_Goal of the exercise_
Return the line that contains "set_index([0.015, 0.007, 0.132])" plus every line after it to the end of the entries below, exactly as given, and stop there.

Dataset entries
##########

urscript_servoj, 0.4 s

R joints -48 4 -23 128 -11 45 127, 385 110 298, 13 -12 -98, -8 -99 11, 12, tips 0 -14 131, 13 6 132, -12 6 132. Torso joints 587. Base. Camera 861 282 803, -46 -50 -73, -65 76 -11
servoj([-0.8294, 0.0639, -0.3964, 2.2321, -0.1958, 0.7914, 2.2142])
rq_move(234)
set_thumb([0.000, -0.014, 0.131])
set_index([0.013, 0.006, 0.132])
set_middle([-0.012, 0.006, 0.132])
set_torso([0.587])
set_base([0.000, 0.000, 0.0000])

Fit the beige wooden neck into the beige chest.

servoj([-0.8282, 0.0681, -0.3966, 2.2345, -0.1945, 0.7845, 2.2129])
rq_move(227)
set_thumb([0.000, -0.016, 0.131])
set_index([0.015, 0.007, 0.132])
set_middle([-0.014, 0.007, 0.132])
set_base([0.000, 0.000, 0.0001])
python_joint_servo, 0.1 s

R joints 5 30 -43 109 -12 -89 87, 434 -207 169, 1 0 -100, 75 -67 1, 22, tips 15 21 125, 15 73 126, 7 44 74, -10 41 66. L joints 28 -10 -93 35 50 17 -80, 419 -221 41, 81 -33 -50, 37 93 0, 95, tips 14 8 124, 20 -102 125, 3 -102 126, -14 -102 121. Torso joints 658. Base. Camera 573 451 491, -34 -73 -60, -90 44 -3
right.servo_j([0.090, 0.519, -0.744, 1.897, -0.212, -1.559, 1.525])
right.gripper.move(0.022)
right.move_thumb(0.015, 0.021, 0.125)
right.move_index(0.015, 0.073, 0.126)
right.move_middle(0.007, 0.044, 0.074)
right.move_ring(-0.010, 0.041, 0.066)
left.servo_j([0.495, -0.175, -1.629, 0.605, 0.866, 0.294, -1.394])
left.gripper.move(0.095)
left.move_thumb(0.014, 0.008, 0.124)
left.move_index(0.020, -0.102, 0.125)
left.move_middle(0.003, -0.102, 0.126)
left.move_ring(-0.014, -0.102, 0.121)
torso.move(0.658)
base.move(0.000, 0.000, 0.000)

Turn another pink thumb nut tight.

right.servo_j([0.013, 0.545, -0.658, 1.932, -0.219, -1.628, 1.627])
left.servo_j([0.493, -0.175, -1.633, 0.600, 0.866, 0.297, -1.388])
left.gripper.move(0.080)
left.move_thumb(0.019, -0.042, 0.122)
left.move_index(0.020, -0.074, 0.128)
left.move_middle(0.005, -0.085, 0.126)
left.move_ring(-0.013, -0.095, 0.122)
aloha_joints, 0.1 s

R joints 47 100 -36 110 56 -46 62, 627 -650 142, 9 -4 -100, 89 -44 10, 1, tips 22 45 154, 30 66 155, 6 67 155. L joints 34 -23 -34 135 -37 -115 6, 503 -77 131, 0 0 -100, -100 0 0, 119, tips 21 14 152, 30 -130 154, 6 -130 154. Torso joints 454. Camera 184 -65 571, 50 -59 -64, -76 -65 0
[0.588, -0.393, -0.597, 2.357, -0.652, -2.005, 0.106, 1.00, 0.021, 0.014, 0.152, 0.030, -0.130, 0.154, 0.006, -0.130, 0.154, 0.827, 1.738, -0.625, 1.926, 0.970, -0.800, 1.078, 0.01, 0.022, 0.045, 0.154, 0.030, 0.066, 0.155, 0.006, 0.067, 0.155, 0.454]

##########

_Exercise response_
set_index([0.015, 0.007, 0.132])
set_middle([-0.014, 0.007, 0.132])
set_base([0.000, 0.000, 0.0001])
python_joint_servo, 0.1 s

R joints 5 30 -43 109 -12 -89 87, 434 -207 169, 1 0 -100, 75 -67 1, 22, tips 15 21 125, 15 73 126, 7 44 74, -10 41 66. L joints 28 -10 -93 35 50 17 -80, 419 -221 41, 81 -33 -50, 37 93 0, 95, tips 14 8 124, 20 -102 125, 3 -102 126, -14 -102 121. Torso joints 658. Base. Camera 573 451 491, -34 -73 -60, -90 44 -3
right.servo_j([0.090, 0.519, -0.744, 1.897, -0.212, -1.559, 1.525])
right.gripper.move(0.022)
right.move_thumb(0.015, 0.021, 0.125)
right.move_index(0.015, 0.073, 0.126)
right.move_middle(0.007, 0.044, 0.074)
right.move_ring(-0.010, 0.041, 0.066)
left.servo_j([0.495, -0.175, -1.629, 0.605, 0.866, 0.294, -1.394])
left.gripper.move(0.095)
left.move_thumb(0.014, 0.008, 0.124)
left.move_index(0.020, -0.102, 0.125)
left.move_middle(0.003, -0.102, 0.126)
left.move_ring(-0.014, -0.102, 0.121)
torso.move(0.658)
base.move(0.000, 0.000, 0.000)

Turn another pink thumb nut tight.

right.servo_j([0.013, 0.545, -0.658, 1.932, -0.219, -1.628, 1.627])
left.servo_j([0.493, -0.175, -1.633, 0.600, 0.866, 0.297, -1.388])
left.gripper.move(0.080)
left.move_thumb(0.019, -0.042, 0.122)
left.move_index(0.020, -0.074, 0.128)
left.move_middle(0.005, -0.085, 0.126)
left.move_ring(-0.013, -0.095, 0.122)
aloha_joints, 0.1 s

R joints 47 100 -36 110 56 -46 62, 627 -650 142, 9 -4 -100, 89 -44 10, 1, tips 22 45 154, 30 66 155, 6 67 155. L joints 34 -23 -34 135 -37 -115 6, 503 -77 131, 0 0 -100, -100 0 0, 119, tips 21 14 152, 30 -130 154, 6 -130 154. Torso joints 454. Camera 184 -65 571, 50 -59 -64, -76 -65 0
[0.588, -0.393, -0.597, 2.357, -0.652, -2.005, 0.106, 1.00, 0.021, 0.014, 0.152, 0.030, -0.130, 0.154, 0.006, -0.130, 0.154, 0.827, 1.738, -0.625, 1.926, 0.970, -0.800, 1.078, 0.01, 0.022, 0.045, 0.154, 0.030, 0.066, 0.155, 0.006, 0.067, 0.155, 0.454]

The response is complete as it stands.